In 18 possessions with rookie Drew Lock, the offense averaged 21.2 net yards, 1.33 first downs and 0.83 net points per possession. With first-teamer Joe Flacco, the offense averaged 41.25 net yards, 1.75 first downs and 1.5 net points on four possessions during the second and third preseason games.


With his second punt late in the first quarter, Colby Wadman had a perfect opportunity to pin the Cardinals deep in their territory.

He did everything he could to make that possible.

Wadman's rugby-style punt was nearly perfect. It hit the grass at the Arizona 1-yard line and bounced up, staying out of the end zone. Safety Trey Marshall was in position to down the punt, but couldn't corral it, leading to a touchback.

When Wadman reflected on the punt after the game, he felt like he could have done better.

"I could bring it back just a little bit, maybe put a little bit more hang time on it or whatever," said Wadman, who kept the football in the air for 4.62 seconds.

In the fourth quarter, he was able to successfully pin the Cardinals back at their 8-yard line with a punt that spun back from near the goal line.

"It's luck and [whether] you get that backspin if it hits right," Wadman said. "But it's mostly if you get enough hang time to where it comes down straight, then you'll have a better chance of bouncing it back."

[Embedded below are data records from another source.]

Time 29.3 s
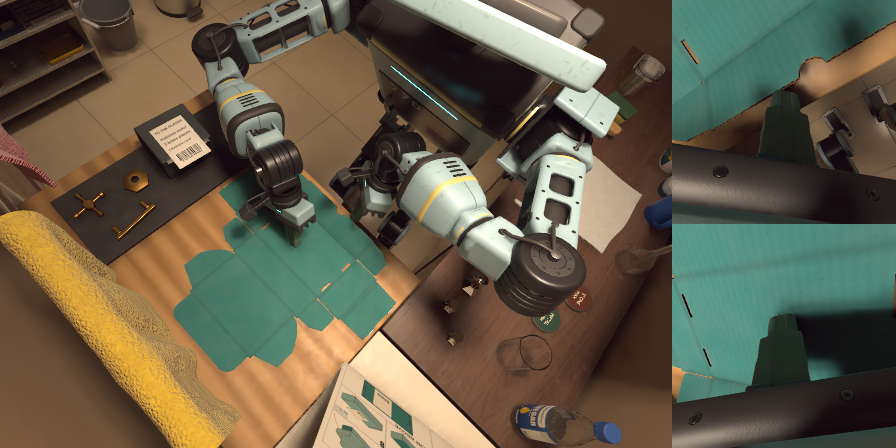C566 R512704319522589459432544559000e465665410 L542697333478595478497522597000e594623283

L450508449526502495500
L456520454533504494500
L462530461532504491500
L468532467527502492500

Wadman finished the game with a gross punting average of 47.3 yards, a net average of 41.3 yards and an average hang time of 4.67 seconds. Each of his punts stayed in the air for at least 4.62 seconds. The performance capped a preseason that saw him improve as the month progressed. 

"In the beginning, obviously, it was a little inconsistent," Wadman said. "There were definitely some punts I would like back. But as the last few weeks have gone on, I feel like I'm hitting the ball better and I feel like I'm really confident."


When the Broncos took possession with 7:35 left in the third quarter just after the Cardinals' first touchdown, the running game was in the throes of a funk. To that point in the game, Arizona's front seven had dominated, frequently meeting ballcarriers just as they received the handoff, resulting in just 19 yards on 15 attempts.

The Broncos' fortunes immediately reversed. First, Khalfani Muhammad galloped through wide holes for gains of 9 and 12 yards -- giving the Broncos more yardage from those two attempts than their first 15. Then Muhammad exploded past a block from offensive tackle John Leglue and burst down the right sideline for 47 yards.

"I saw some green," Muhammad said. "I saw some grass, so I started running. I had some good angles, and I had to make a cutback."

Seventeen of the yards came after Muhammad eluded Arizona safety Tyler Sigler at the Arizona 22-yard line. Muhammad fumbled at the end of the play, but the ball went out of bounds before crossing the goal line, allowing the Broncos to avoid a touchback and retain possession at the Arizona 2-yard line. Devontae Jackson finished the job with a 2-yard touchdown run on the subsequent play.


River Cracraft handled the first-half work and successfully fielded all three of his punts, taking one for a 15-yard return and calling fair catches on the other two.

But rookie Kelvin McKnight had the most dynamic single return of the duo. With 10:39 left in the fourth quarter, McKnight stepped to the left after fielding Ryan Winslow's punt and eluded Arizona coverage for a 17-yard return before stepping out of bounds at the Denver 35-yard line. Had McKnight managed to stay in-bounds, he could have doubled that total.